Be that as it may, all that was seven years ago. A true fighter that he is, Yediyurappa proved his worth when his KJP hurt the BJP badly in 2013 Assembly polls, leading to the Congress victory. Subsequently, with Modi’s ascendance in BJP hierarchy and due to the then BJP President Rajnath Singh’s pragmatism, he returned to the BJP. Under his leadership in Karnataka, the BJP swept the Lok Sabha polls both in 2014 and 2019 (this time the victory, with added Modi-factor, became overwhelming).
True, in the last Assembly elections last year, and this was again because of the internal feud, mainly the Anant Kumar factor, the party did not get the required majority to form a stable government. But then it was the Yediyurappa-factor that ensured that form having 40 seats in the last Assembly, the BJP went up to have 104, just eight short of the majority mark in the assembly of 222 ( elections were to be held in two more seats). On the other hand, the Congress strength came down to 78 from 122. And here, the Chief Minister Siddaramaiah lost in one constituency and barely managed to win the other (he had contested from two seats). More interestingly, he was defeated by a candidate of the JD(S). On the other hand, the JD(S), which had 40 seats in the last Assembly, came down to have 37 this time.
That the two parties joined hands to form a government by saying that the popular mandate was for them and against the BJP proved to be a joke, as subsequent events proved. This post-poll alliance was neither “moral” nor “popular”. In fact, a Facebook post by a friend of mine was quite instructive on this. He wrote how by getting 38 marks, JD (S) got the first rank (chief ministership); with 78 marks Congress achieved the second rank; but with 104 marks the BJP remained on the third position!
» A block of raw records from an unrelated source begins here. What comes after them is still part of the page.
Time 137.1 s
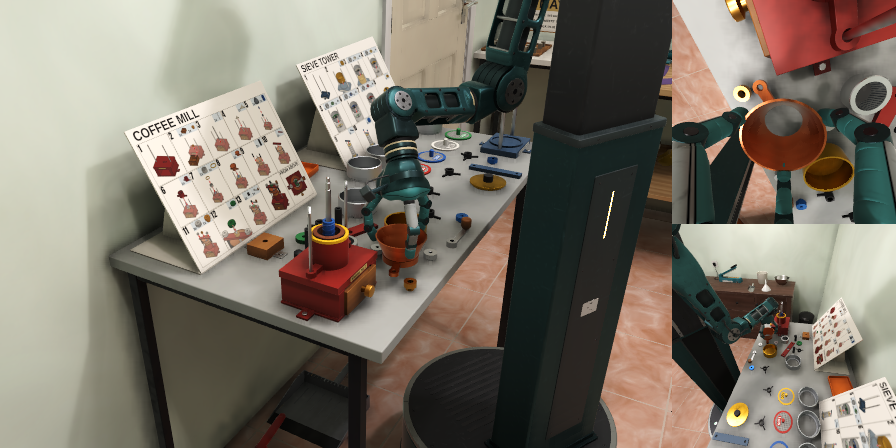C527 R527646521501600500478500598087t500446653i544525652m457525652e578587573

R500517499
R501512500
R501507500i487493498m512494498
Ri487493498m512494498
Under these circumstances, it was only a matter of time that the coalition government would fall. Yeddyurppa has regained the chief ministership which was only logical ( something the Governor had done by inviting him to become the Chief Minister as the leader of the largest single party soon after the election results were out in 2018. That the unscrupulous alliance managed to usurp power under Kumaraswamy for about a year is a different matter).
It is true that the new ministry of Yeddyrappa does not have the required majority in the Assembly to provide the people of Karnataka a stable government for the next four years and everything depends on the results of 17 by polls that are to be held shortly. The Chief Minister is confident that the BJP will be victorious in majority of them. He may prove to be right as the alternative of Congress-JD(S) alliance does not inspire any confidence any longer, given the way the two parties have worked over the last one year.
And this time, with Modi at the helm of affairs, Yediyurappa may have lesser headache from the rivals within the party, particularly when Anant Kumar is no longer in the scene. All told, he is the tallest leader of the BJP in Karnataka, a fact well realised by the central BJP-leadership. No other BJP leader may hold the party together in the state the way he can. That explains why despite his advanced age of 76, the party has made an exception of its recent practice of not allowing leaders above 75 to remain in active politics. Yediyurappa has become the Chief Minister once again. Besides, it is really nice of Modi to set right the injustice that was meted out to Yediyurappa in 2012 by the then BJP leadership.